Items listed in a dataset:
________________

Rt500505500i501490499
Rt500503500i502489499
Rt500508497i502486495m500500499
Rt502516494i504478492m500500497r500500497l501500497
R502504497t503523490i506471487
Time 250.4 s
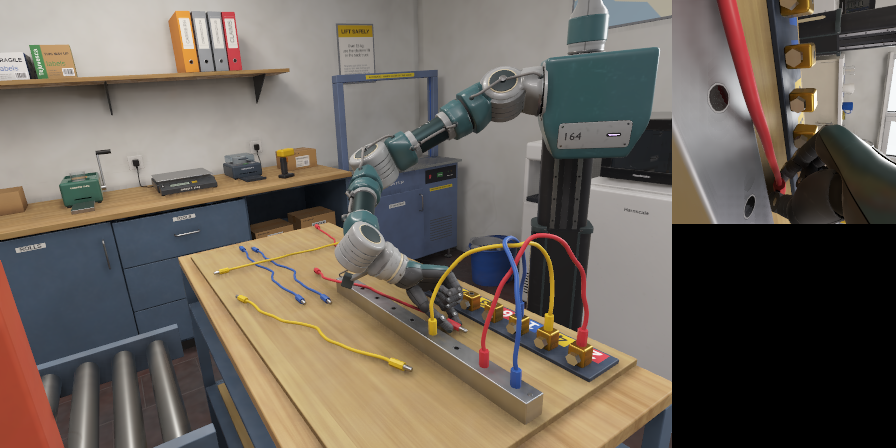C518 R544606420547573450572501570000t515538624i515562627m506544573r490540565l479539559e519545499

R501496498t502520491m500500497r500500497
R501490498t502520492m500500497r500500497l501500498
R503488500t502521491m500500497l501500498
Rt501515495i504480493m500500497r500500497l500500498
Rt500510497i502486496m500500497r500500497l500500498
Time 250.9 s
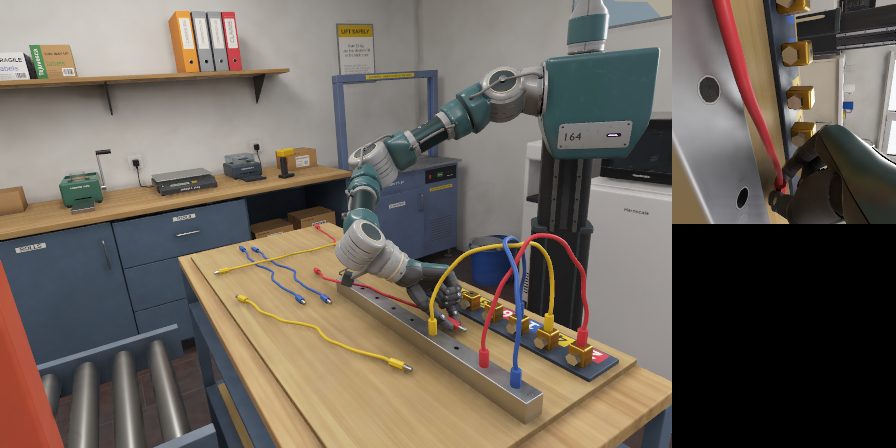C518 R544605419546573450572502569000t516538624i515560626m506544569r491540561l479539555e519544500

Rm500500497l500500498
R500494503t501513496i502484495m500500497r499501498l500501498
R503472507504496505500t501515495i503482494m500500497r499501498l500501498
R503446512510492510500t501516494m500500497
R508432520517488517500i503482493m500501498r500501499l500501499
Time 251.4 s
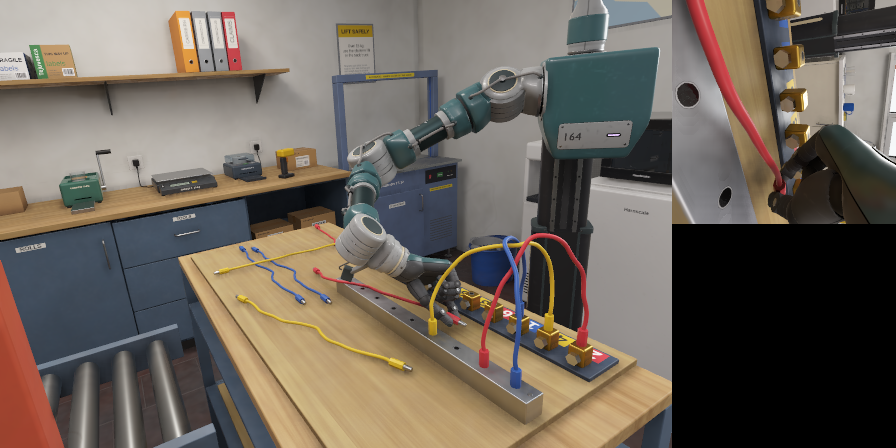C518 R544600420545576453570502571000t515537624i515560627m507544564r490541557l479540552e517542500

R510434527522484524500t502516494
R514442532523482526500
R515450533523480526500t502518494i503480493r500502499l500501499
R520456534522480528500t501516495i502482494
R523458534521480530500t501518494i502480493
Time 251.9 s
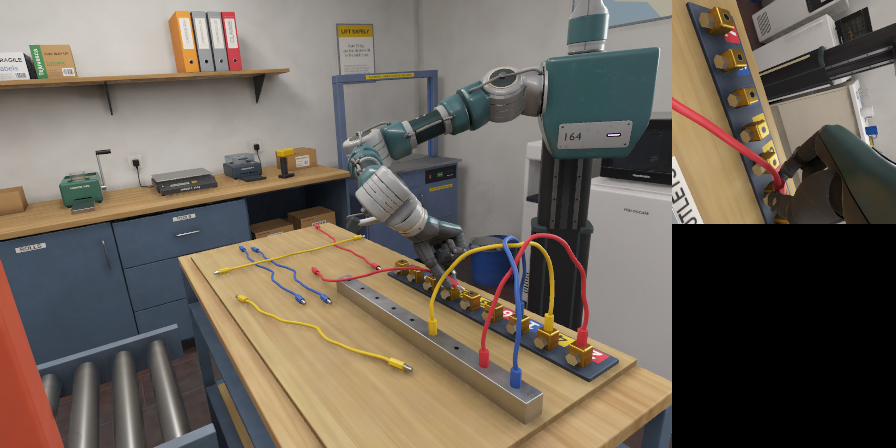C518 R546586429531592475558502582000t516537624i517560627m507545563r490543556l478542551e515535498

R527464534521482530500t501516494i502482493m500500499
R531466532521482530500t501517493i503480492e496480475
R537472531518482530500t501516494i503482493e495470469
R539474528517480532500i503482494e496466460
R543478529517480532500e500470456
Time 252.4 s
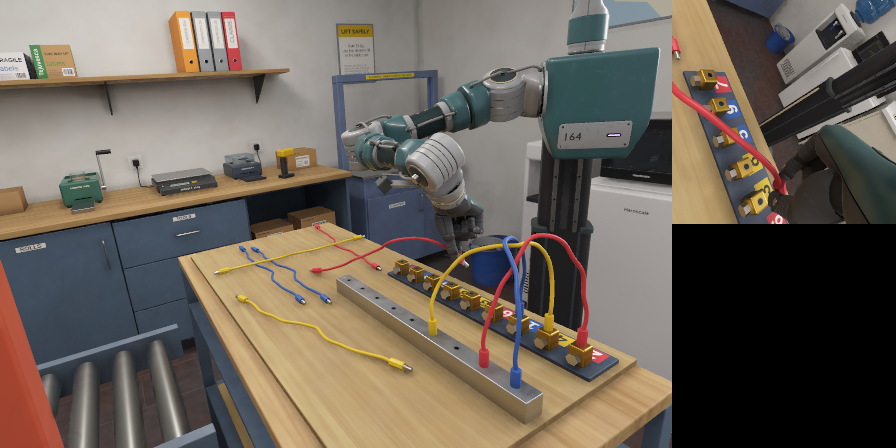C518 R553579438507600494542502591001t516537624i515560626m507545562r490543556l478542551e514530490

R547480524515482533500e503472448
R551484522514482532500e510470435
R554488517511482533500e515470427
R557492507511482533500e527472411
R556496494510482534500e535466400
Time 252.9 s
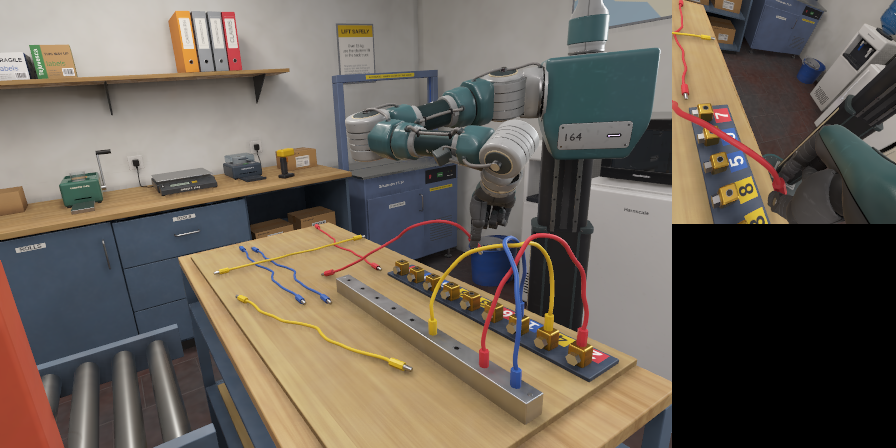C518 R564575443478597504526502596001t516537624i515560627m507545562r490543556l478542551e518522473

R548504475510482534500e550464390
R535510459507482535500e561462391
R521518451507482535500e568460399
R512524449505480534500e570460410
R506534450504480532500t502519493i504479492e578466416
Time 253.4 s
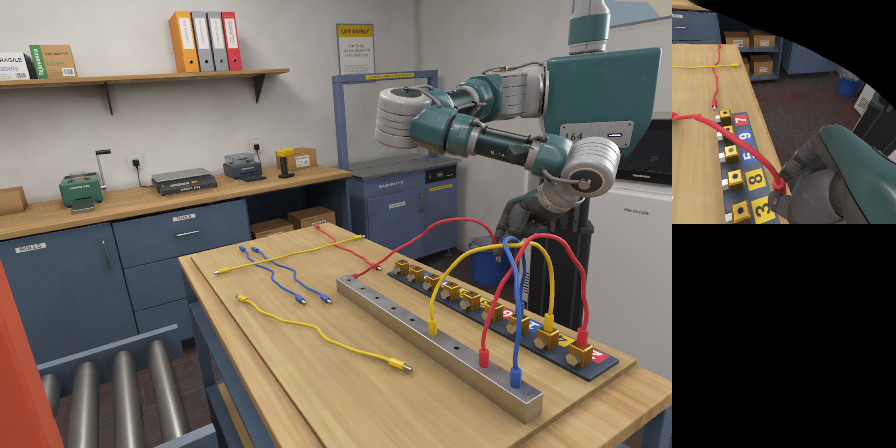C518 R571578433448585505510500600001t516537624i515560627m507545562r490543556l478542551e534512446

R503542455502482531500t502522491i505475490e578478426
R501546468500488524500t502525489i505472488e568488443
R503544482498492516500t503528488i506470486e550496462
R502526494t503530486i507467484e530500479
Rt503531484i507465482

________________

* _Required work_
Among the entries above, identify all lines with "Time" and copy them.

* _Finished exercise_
Time 250.4 s
Time 250.9 s
Time 251.4 s
Time 251.9 s
Time 252.4 s
Time 252.9 s
Time 253.4 s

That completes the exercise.